The program does two challenging things to prepare the file for Stata:
- It Splits the INFO column (delimited by ; ) into seperate columns. This is necessary because STATA has a string limit of 244 characters and truncates this column otherwise.
- It recodes genotypic data, showing the genotypes of each individual.
ssc install vcf
I have only tested with STATA 12/SE. I believe it will also work with STATA 11 and perhaps earlier.
vcf using "path/to/file.vcf"
- While it is possible to read in very large files – this program cannot handle enormous VCF Files. I have successfully loaded in files that are a few gigabytes. Therefore ideally you’ll filter enormous VCF Files prior to using this.
- If your VCF Files has more than 9 alternative alleles, this program will incorrectly assign alleles beyond the 9th alternative allele.

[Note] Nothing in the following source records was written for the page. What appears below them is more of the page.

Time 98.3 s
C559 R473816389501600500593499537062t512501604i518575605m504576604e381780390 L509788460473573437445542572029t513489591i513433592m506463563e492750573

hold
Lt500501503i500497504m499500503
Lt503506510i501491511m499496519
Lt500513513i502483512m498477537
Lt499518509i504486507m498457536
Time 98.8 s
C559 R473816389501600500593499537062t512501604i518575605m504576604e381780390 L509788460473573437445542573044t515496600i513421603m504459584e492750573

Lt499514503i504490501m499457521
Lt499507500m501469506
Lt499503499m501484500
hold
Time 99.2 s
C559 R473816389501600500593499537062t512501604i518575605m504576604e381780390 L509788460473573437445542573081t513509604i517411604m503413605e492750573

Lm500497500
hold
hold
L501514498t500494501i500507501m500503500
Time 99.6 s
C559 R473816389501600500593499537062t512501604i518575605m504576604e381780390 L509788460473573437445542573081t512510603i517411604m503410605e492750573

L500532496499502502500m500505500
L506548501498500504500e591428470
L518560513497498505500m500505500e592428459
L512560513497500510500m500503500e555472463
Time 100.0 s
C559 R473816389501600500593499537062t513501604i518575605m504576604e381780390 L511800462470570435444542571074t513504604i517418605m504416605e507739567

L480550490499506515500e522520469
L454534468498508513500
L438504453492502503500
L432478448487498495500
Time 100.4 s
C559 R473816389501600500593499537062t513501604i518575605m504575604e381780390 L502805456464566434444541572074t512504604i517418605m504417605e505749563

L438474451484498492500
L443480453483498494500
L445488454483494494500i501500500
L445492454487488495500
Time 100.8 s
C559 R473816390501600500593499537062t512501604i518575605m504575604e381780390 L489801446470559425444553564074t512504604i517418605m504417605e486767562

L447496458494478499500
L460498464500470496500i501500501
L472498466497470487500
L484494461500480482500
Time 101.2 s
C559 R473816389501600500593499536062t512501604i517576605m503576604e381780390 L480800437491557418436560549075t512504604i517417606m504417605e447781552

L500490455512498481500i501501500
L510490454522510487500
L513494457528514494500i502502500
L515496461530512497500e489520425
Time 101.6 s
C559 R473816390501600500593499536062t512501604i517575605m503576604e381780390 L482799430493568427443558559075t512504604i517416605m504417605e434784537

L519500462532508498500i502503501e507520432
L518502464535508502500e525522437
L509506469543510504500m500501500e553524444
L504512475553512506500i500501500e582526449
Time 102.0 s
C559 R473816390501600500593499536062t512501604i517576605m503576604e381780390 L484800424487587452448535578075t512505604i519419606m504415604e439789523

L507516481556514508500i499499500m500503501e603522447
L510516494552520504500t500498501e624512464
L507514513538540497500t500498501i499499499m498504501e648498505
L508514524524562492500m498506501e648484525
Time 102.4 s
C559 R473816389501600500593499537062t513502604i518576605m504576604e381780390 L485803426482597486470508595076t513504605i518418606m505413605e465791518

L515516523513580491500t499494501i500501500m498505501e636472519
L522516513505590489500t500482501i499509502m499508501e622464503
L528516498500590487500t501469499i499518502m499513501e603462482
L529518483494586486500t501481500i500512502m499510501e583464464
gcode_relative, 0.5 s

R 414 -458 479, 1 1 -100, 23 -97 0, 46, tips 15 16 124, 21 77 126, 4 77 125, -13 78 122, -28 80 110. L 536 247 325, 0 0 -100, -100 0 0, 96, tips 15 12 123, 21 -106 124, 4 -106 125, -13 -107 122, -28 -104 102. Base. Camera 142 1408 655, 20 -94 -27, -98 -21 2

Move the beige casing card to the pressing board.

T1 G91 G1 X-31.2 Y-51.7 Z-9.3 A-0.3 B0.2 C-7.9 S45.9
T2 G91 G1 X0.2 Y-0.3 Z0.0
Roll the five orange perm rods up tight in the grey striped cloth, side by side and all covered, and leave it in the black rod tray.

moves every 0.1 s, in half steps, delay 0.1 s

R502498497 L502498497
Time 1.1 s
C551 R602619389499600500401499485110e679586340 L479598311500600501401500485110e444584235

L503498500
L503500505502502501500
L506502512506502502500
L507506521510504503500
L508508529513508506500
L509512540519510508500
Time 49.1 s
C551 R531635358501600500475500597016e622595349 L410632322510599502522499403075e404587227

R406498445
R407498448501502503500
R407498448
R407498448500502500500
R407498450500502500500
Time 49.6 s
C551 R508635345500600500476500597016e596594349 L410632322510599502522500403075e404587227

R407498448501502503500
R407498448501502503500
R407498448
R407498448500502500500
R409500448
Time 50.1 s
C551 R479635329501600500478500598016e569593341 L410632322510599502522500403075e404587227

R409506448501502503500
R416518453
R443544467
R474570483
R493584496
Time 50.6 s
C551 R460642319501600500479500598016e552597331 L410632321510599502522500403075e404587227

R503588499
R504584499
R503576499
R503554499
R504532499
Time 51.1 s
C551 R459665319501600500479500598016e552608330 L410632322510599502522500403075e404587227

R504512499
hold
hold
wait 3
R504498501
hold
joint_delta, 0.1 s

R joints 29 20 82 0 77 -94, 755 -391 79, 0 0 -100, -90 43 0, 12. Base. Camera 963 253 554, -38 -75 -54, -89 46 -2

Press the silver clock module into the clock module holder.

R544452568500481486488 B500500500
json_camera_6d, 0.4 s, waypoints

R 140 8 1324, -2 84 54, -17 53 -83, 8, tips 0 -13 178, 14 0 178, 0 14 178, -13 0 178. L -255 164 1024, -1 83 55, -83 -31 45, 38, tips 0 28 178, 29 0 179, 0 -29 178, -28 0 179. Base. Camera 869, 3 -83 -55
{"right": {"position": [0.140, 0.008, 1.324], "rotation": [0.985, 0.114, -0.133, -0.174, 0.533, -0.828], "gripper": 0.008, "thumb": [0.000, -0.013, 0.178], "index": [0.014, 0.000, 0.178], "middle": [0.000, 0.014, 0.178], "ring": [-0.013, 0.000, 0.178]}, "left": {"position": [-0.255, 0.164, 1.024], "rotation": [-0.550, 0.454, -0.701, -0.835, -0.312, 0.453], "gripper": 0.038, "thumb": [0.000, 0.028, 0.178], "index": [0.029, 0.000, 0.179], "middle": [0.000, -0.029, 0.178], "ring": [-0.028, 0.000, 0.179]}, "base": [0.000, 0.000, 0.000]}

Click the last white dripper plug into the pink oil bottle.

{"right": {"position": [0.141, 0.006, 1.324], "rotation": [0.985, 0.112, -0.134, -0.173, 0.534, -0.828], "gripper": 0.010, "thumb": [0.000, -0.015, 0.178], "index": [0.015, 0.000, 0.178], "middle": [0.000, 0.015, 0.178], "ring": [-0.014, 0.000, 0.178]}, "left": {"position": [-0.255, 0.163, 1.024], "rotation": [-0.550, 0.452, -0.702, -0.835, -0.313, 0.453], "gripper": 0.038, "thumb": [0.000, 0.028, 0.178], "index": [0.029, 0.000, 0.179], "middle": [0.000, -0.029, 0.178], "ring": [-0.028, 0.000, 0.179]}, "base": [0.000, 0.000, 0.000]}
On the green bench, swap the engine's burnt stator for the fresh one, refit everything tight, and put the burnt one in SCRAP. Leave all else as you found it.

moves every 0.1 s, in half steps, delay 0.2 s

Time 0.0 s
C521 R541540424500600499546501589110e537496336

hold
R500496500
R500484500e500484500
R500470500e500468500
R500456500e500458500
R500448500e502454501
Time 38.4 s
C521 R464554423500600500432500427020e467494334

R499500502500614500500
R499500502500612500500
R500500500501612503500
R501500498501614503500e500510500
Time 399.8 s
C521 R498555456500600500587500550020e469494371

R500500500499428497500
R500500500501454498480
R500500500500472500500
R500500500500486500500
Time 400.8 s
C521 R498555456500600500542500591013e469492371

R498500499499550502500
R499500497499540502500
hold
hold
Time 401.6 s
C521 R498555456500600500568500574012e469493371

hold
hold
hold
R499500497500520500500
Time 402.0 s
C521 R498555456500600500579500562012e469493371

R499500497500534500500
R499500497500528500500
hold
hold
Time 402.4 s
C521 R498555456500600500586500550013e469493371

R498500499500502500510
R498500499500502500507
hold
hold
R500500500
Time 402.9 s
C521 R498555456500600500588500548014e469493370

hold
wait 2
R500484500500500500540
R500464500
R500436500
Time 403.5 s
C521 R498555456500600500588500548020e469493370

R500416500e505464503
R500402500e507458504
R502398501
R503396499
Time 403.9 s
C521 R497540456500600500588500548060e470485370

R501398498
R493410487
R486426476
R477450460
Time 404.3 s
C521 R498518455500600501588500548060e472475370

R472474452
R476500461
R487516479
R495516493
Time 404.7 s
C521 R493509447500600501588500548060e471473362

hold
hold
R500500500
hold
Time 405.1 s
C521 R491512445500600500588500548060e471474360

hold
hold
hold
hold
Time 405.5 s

This program is still under development. I need your feedback – comments / suggestions / ideas. It has been tested with VCF Format 4.1 but not 4.0 or earlier.
dataplink is a simple program for importing recoded data from plink. Dataplink imports genotypic data from .ped files and also imports variable names (snp names) from .map files.
ssc install dataplink
Export from plink
Data from plink must be exported using the following commands:
- –recode OR –recode12
dataplink using "/path/to/file/without/extension"
When you specify the filename do not use extensions (i.e. do not add .ped or .map). Dataplink looks for a .map and .ped file of the same name.
STATA SE and MP flavors support a maximum of 32,767 variables while IC supports 2,047. This means you can only import ~32,000 SNPs with SE/MP or ~2,000 with IC.
With the release of STATA 12, users are allowed to install STATA across platform (linux, mac, windows) on up to three computers/user. If you frequently install/edit programs you can sync files from the ado directory, where programs are stored, across your computers using Dropbox.
Step 1: Install Dropbox
Go to Dropbox, signup for an account and install.
Step 2: Create an ado directory
Create the following directories within your dropbox directory:
- dropbox/ado/plus – For installed ado files.
- dropbox/ado/personal – For personal ado files
Step 3: Edit profile.do
profile.do is a file that runs every time you startup STATA. STATA will look in a variety of places for the file depending on your operating system. Type help profile for more information on where it is stored on your operating system.
This file needs to be created and edited on each system you want to sync. Here’s where you might store it on Mac and linux:
- Mac /Users/[your username]/Library/Application Support/Stata/ado/personal/profile.do
- Linux /bin/profile.do
Next you need to edit this file on each system to point at the appropriate dropbox directory. On Mac this might look like this:
sysdir set PERSONAL "~/Dropbox/ado/personal/"
sysdir set PLUS "~/Dropbox/ado/plus/"
Restart STATA and you should see something like this:
running /Users/Dan/Library/Application Support/Stata/ado/personal/profile.do
Dropbox does the rest – syncing across your systems. You can run an additional do file located in your dropbox folder if you want to centrally edit startup settings like setting memory or turning the ‘more’ option off.